Este desplazamiento tiene implicaciones directas para la economía global. La incertidumbre geopolítica eleva los costos financieros, presiona la inflación y reconfigura las cadenas de suministro. La energía es el núcleo del conflicto y debería hacer reflexionar que lo que está en juego es la forma como el mundo enfrentará las demandas de energía en los próximos años. No es casual que el epicentro de la crisis esté en una de las regiones más estratégicas del mundo en términos energéticos. El Golfo Pérsico sigue siendo un punto crítico para el abastecimiento global de petróleo y gas. La posibilidad de interrupciones en rutas clave —como el estrecho de Ormuz— ha sido suficiente para generar volatilidad en los mercados. A ello se suma el impacto en primas de riesgo, particularmente en Europa, y un repunte del gasto en defensa en múltiples economías.

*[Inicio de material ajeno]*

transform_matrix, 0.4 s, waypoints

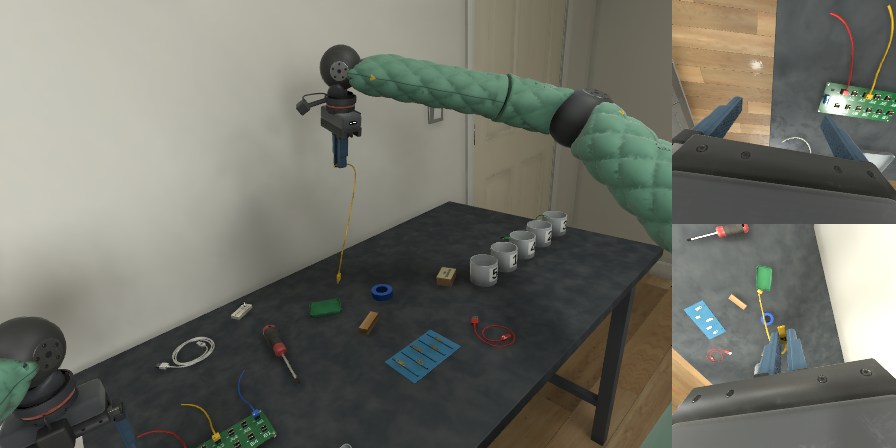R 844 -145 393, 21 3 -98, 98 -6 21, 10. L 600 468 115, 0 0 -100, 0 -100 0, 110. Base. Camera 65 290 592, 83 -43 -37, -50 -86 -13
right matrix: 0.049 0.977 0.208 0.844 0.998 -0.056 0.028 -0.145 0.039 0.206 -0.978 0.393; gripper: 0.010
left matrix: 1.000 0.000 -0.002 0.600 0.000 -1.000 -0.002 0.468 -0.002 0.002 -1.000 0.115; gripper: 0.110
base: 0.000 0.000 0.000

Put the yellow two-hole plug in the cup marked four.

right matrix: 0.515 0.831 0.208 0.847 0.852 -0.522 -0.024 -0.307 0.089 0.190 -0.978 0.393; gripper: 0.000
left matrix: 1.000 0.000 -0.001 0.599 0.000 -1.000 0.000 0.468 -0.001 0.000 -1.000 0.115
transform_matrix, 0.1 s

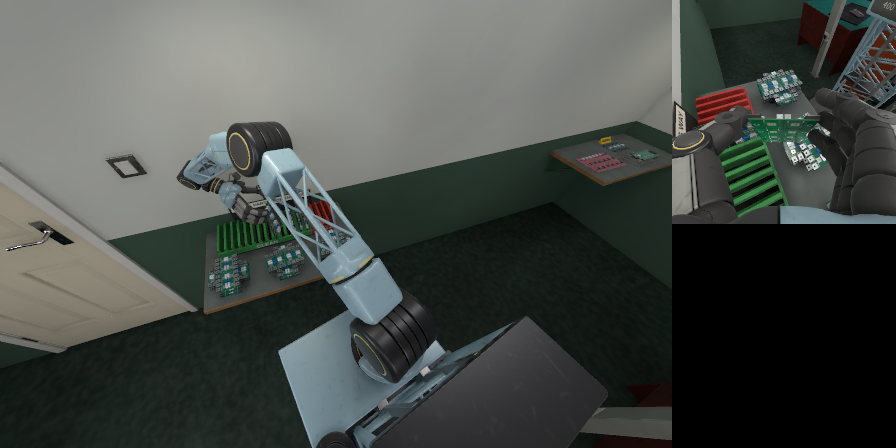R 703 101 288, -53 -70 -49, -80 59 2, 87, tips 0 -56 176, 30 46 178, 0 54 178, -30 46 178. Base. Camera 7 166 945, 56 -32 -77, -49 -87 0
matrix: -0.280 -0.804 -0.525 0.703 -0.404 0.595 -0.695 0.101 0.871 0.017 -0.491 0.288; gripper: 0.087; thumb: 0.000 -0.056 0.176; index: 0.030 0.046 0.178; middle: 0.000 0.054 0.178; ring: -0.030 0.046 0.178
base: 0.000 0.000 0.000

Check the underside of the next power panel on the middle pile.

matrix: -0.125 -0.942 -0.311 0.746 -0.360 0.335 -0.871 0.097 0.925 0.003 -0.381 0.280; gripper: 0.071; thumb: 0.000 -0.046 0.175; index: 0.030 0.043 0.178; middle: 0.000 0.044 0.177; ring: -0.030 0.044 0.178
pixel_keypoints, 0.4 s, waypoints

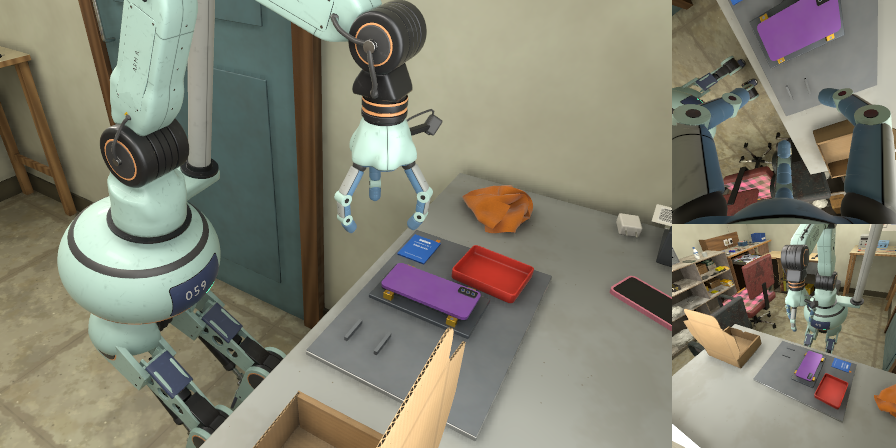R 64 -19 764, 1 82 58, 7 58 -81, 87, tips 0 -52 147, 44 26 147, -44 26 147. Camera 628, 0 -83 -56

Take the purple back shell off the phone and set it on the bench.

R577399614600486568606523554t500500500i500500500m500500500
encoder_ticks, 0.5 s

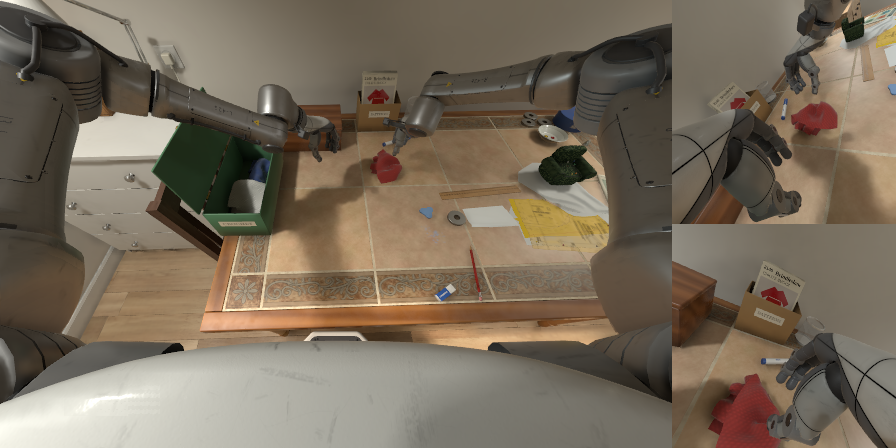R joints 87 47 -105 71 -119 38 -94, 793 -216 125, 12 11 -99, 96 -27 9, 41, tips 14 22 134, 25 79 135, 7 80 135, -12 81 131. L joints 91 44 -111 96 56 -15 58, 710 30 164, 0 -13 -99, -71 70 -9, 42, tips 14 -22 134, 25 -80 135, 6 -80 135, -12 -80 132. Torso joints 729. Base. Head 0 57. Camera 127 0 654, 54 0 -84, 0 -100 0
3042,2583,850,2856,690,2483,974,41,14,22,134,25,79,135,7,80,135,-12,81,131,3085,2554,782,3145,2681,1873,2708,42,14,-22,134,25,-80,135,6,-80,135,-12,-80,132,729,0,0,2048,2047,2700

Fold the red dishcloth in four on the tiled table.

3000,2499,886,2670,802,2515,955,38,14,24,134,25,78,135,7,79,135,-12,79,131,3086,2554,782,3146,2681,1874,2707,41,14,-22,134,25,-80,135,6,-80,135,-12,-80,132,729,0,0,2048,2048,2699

El resultado es un entorno económico más incierto, donde la geopolítica vuelve a ser un determinante central del crecimiento. De esta forma estamos ante un nuevo tipo de guerra donde prevalece la tecnología y la velocidad. Dijéramos que en este conflicto se ha estrenado en forma plena el carácter tecnológico de la guerra. El uso de drones, inteligencia artificial y sistemas avanzados de defensa ha cambiado la naturaleza de la guerra. Las decisiones se toman más rápido, los conflictos escalan con mayor facilidad y los márgenes para la deliberación política se reducen. La tecnología no solo amplifica la capacidad militar, también acelera la lógica del enfrentamiento.

De esta forma estamos ante un orden internacional en transición, lo que está en juego no es únicamente el desenlace de la guerra en Irán, sino la configuración del sistema internacional en los próximos años. Todo apunta hacia un escenario caracterizado por: mayor fragmentación global, la formación de nuevos bloques geopolíticos, el incremento de conflictos regionales y el debilitamiento del multilateralismo. En otras palabras, un mundo menos predecible y más competitivo.

¿Qué implica para México? Para México, este nuevo entorno plantea retos significativos. Por un lado, el aumento en los precios energéticos puede generar ingresos adicionales en el corto plazo. Pero, por otro, la volatilidad global afecta la inversión, el comercio y las condiciones financieras. Además, la reconfiguración geopolítica abre una ventana de oportunidad en el contexto del nearshoring, pero también exige una estrategia más clara de política industrial, seguridad energética e integración regional. El país no puede asumir que el entorno internacional seguirá siendo estable. La nueva realidad exige mayor capacidad de adaptación.

La guerra en Irán marca el cierre de una etapa histórica. El orden internacional basado en reglas, aunque nunca fue perfecto, ofrecía un marco relativamente estable para la cooperación global. Ese marco hoy está en crisis. En su lugar emerge un sistema donde la competencia estratégica, la seguridad y el control de recursos vuelven a ser los ejes centrales. Un mundo en el que la incertidumbre deja de ser la excepción para convertirse en la norma. La pregunta no es si este cambio es temporal o permanente, sino qué tipo de orden surgirá de esta transición. Y, sobre todo, quién estará preparado para enfrentarlo.